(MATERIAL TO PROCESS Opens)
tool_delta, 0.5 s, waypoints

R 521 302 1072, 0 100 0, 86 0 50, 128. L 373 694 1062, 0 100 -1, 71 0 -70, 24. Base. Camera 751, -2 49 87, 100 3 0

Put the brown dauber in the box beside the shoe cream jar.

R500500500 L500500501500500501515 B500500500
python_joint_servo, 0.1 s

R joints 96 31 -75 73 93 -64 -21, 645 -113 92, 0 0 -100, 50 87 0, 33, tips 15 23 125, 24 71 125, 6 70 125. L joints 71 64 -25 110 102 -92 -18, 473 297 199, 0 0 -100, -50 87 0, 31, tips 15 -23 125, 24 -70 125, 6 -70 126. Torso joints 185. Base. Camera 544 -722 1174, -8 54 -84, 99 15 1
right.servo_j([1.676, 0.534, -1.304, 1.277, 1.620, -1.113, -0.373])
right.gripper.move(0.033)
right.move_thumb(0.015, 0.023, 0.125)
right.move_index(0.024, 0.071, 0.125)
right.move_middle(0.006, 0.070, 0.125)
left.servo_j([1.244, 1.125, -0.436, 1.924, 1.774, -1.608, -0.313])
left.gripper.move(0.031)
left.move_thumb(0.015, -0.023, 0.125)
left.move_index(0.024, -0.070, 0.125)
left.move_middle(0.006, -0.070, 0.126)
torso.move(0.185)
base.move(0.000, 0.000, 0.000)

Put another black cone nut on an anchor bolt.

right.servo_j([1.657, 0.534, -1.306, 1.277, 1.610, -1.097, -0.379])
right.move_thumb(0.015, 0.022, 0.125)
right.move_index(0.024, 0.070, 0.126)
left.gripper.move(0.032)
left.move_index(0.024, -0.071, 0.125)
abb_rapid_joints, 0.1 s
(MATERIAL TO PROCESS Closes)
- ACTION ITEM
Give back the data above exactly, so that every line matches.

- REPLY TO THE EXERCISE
tool_delta, 0.5 s, waypoints

R 521 302 1072, 0 100 0, 86 0 50, 128. L 373 694 1062, 0 100 -1, 71 0 -70, 24. Base. Camera 751, -2 49 87, 100 3 0

Put the brown dauber in the box beside the shoe cream jar.

R500500500 L500500501500500501515 B500500500
python_joint_servo, 0.1 s

R joints 96 31 -75 73 93 -64 -21, 645 -113 92, 0 0 -100, 50 87 0, 33, tips 15 23 125, 24 71 125, 6 70 125. L joints 71 64 -25 110 102 -92 -18, 473 297 199, 0 0 -100, -50 87 0, 31, tips 15 -23 125, 24 -70 125, 6 -70 126. Torso joints 185. Base. Camera 544 -722 1174, -8 54 -84, 99 15 1
right.servo_j([1.676, 0.534, -1.304, 1.277, 1.620, -1.113, -0.373])
right.gripper.move(0.033)
right.move_thumb(0.015, 0.023, 0.125)
right.move_index(0.024, 0.071, 0.125)
right.move_middle(0.006, 0.070, 0.125)
left.servo_j([1.244, 1.125, -0.436, 1.924, 1.774, -1.608, -0.313])
left.gripper.move(0.031)
left.move_thumb(0.015, -0.023, 0.125)
left.move_index(0.024, -0.070, 0.125)
left.move_middle(0.006, -0.070, 0.126)
torso.move(0.185)
base.move(0.000, 0.000, 0.000)

Put another black cone nut on an anchor bolt.

right.servo_j([1.657, 0.534, -1.306, 1.277, 1.610, -1.097, -0.379])
right.move_thumb(0.015, 0.022, 0.125)
right.move_index(0.024, 0.070, 0.126)
left.gripper.move(0.032)
left.move_index(0.024, -0.071, 0.125)
abb_rapid_joints, 0.1 s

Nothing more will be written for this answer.